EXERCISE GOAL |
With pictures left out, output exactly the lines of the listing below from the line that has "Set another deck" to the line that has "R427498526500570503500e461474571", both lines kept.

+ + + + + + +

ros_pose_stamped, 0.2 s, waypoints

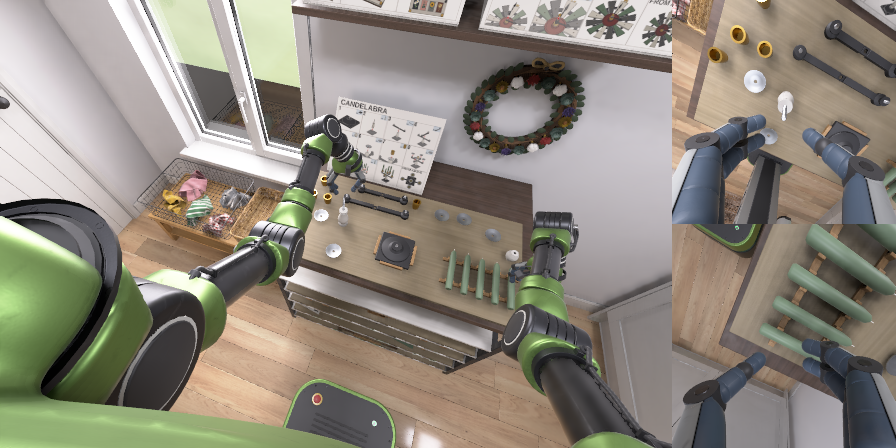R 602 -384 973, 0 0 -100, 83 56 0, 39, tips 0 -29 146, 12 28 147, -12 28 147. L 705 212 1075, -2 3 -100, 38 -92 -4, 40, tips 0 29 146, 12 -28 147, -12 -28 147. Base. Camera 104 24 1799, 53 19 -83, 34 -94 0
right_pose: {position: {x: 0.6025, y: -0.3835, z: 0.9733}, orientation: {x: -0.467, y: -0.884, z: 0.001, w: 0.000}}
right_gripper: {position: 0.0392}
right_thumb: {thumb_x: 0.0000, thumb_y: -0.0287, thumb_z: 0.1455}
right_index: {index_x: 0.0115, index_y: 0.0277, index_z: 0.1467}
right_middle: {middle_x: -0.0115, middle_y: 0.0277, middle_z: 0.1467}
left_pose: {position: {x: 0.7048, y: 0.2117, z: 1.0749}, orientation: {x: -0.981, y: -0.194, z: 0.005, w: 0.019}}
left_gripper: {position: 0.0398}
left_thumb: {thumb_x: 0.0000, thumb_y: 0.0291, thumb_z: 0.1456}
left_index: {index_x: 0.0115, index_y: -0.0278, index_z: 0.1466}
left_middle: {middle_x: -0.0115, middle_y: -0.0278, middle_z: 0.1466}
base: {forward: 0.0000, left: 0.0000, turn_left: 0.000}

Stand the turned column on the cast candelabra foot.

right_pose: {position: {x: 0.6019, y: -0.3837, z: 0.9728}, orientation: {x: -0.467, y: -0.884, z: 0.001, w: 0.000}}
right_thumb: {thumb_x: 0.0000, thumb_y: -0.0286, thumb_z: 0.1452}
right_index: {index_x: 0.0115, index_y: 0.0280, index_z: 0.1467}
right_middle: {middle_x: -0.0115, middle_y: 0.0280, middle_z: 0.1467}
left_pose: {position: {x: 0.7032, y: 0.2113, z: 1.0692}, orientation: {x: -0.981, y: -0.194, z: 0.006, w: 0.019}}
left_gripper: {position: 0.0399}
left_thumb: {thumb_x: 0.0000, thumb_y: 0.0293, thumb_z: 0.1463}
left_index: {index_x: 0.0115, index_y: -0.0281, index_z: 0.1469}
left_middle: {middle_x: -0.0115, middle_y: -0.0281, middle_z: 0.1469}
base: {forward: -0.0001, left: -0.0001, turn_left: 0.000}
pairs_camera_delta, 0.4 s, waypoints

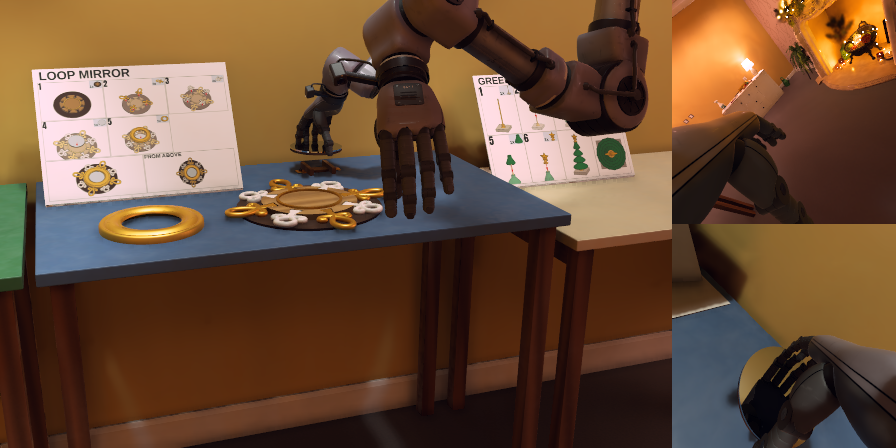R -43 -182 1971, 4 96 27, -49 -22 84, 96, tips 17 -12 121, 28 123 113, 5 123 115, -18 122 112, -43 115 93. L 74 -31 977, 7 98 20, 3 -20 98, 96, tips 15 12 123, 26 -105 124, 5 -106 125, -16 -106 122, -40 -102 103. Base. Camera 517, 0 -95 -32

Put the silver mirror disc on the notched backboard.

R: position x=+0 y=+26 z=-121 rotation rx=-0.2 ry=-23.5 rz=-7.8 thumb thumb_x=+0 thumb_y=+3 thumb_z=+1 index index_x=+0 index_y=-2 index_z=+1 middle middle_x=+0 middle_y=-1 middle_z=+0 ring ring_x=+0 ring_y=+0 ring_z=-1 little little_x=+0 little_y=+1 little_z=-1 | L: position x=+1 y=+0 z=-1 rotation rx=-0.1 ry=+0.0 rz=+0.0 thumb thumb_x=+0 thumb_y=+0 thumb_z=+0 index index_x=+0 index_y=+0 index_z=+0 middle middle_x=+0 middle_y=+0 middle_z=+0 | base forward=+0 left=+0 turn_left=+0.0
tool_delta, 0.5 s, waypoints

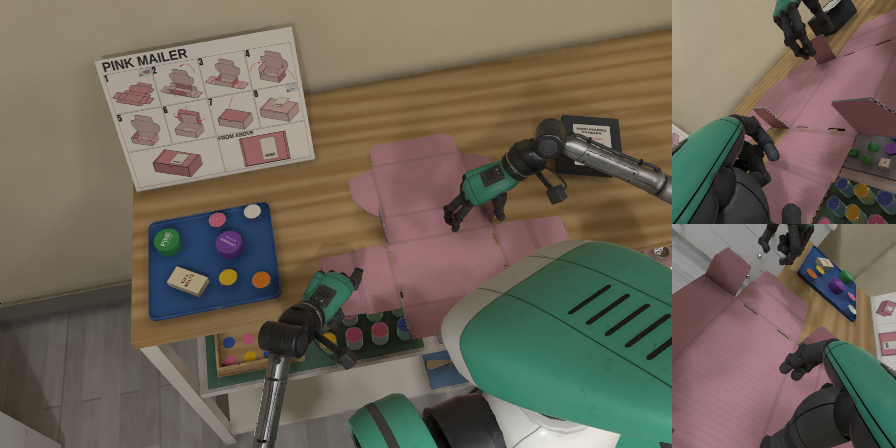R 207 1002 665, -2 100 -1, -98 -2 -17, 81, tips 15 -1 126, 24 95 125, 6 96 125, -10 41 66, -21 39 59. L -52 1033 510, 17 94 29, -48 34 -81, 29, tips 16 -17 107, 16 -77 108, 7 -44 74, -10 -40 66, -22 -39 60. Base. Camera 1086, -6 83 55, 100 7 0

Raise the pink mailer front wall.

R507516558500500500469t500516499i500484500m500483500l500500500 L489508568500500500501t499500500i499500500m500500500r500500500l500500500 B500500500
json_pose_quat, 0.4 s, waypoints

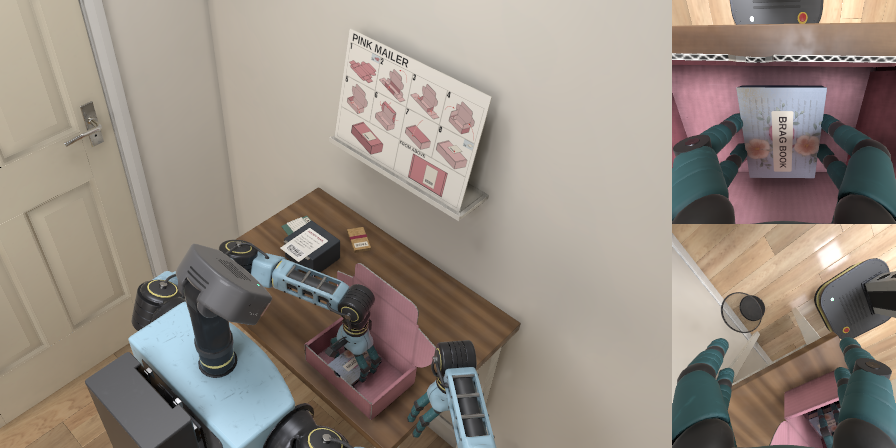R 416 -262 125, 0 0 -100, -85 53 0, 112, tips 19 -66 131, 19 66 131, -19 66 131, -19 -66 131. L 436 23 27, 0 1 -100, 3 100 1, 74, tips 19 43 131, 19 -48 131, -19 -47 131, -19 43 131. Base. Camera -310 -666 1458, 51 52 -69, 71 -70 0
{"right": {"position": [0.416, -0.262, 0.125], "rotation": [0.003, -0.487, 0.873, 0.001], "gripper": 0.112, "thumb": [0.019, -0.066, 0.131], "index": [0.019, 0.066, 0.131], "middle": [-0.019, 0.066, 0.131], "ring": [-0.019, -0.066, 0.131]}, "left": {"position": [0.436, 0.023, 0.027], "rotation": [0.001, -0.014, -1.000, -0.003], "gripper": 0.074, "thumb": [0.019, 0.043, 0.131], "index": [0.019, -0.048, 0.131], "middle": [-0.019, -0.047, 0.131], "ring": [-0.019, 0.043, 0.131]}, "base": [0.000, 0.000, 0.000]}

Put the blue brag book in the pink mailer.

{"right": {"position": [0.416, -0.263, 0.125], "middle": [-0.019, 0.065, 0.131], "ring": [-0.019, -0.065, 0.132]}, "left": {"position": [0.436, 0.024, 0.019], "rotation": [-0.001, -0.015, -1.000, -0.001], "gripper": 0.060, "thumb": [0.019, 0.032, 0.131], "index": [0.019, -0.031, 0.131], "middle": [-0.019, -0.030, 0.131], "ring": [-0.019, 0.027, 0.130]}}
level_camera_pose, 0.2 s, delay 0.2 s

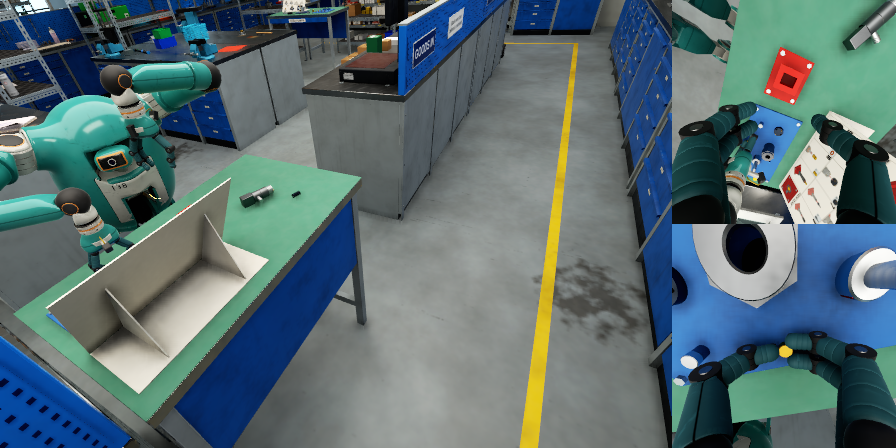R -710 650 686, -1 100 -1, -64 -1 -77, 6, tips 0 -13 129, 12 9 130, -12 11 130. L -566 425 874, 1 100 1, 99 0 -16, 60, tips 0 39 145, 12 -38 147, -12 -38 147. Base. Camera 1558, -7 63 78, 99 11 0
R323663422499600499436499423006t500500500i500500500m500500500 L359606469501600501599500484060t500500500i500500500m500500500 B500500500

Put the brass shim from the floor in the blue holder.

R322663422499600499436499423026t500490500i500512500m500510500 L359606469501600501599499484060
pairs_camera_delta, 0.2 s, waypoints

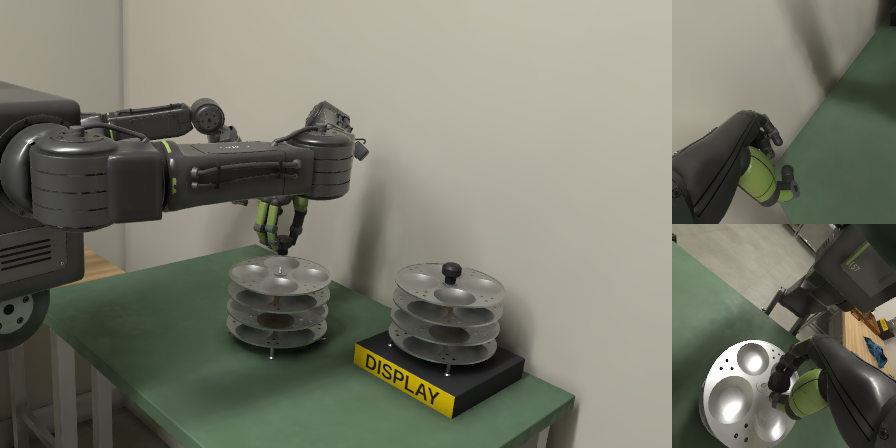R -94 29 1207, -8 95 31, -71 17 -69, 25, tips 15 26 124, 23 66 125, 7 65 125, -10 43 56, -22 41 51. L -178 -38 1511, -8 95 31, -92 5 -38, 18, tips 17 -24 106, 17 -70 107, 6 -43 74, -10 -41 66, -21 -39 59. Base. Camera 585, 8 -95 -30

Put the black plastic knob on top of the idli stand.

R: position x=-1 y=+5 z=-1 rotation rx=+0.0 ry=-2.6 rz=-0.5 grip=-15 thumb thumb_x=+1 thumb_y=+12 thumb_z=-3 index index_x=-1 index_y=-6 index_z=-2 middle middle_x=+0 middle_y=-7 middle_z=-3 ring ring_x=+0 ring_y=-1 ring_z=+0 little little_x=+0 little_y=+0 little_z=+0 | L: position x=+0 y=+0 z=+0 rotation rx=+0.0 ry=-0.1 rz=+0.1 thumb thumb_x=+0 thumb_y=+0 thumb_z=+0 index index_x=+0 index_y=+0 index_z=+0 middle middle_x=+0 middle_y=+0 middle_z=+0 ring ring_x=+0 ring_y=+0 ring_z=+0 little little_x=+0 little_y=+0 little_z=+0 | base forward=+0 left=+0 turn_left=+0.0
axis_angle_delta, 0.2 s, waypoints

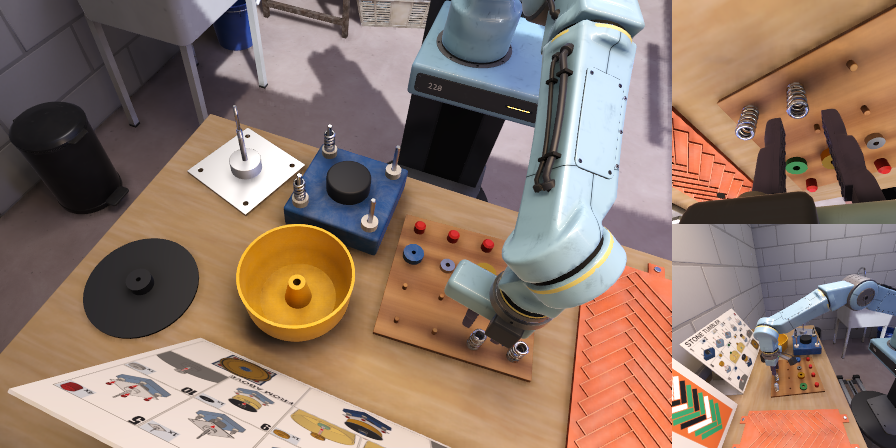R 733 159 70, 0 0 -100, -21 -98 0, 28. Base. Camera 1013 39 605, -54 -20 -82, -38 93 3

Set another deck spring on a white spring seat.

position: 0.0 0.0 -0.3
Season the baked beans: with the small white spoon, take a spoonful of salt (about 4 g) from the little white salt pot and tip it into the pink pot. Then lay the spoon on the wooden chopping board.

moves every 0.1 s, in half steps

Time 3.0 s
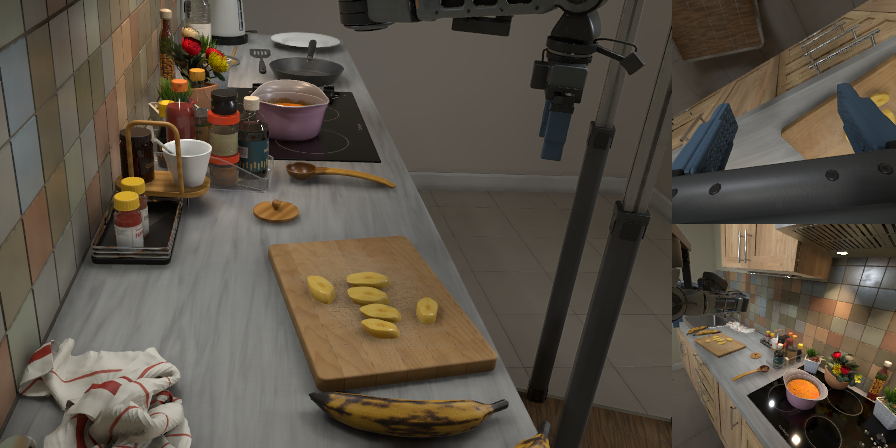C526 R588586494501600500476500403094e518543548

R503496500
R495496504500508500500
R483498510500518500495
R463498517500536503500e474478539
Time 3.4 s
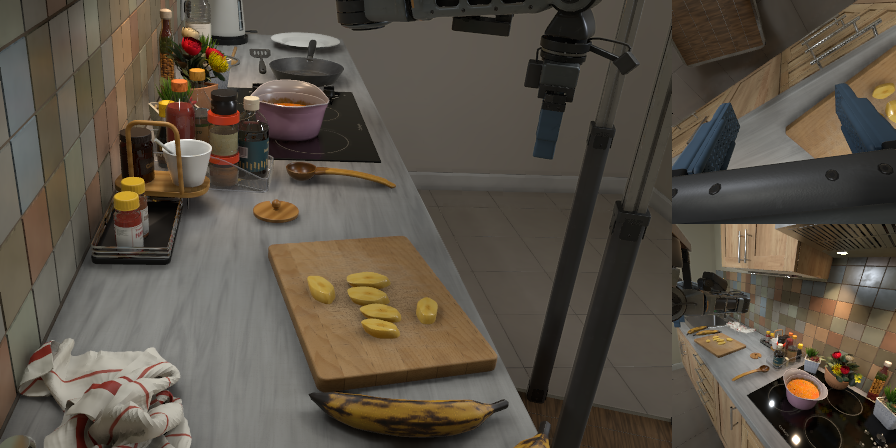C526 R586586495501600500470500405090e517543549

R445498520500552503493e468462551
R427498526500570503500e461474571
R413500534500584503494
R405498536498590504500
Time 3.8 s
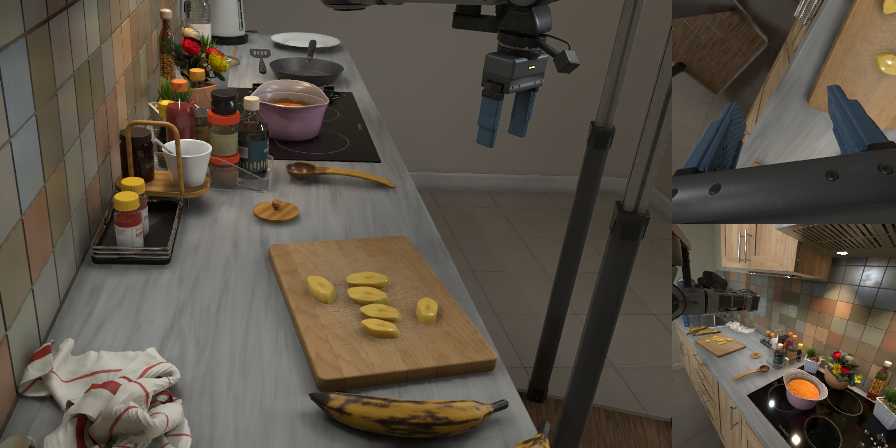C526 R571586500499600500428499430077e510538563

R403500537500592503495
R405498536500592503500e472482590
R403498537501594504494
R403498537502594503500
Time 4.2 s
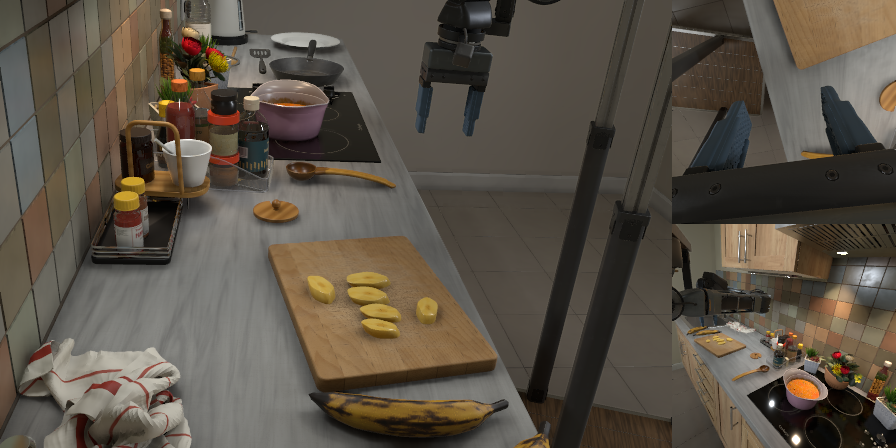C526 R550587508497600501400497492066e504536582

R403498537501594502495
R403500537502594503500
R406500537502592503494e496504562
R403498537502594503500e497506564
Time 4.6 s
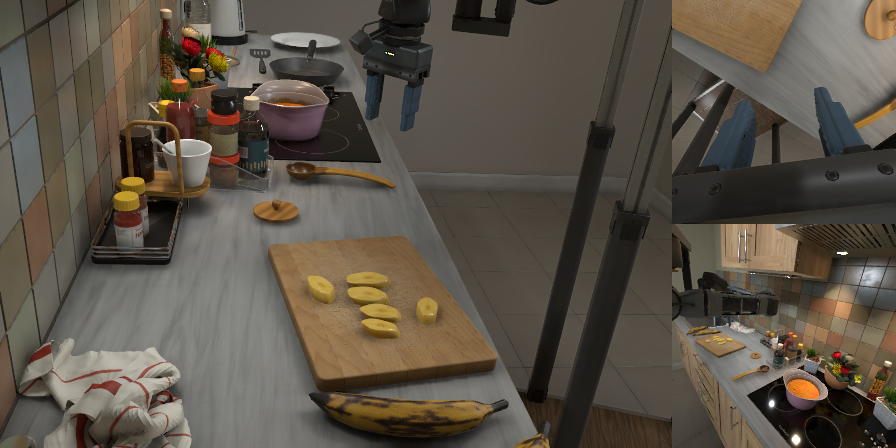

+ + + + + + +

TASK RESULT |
Set another deck spring on a white spring seat.

position: 0.0 0.0 -0.3
Season the baked beans: with the small white spoon, take a spoonful of salt (about 4 g) from the little white salt pot and tip it into the pink pot. Then lay the spoon on the wooden chopping board.

moves every 0.1 s, in half steps

Time 3.0 s
C526 R588586494501600500476500403094e518543548

R503496500
R495496504500508500500
R483498510500518500495
R463498517500536503500e474478539
Time 3.4 s
C526 R586586495501600500470500405090e517543549

R445498520500552503493e468462551
R427498526500570503500e461474571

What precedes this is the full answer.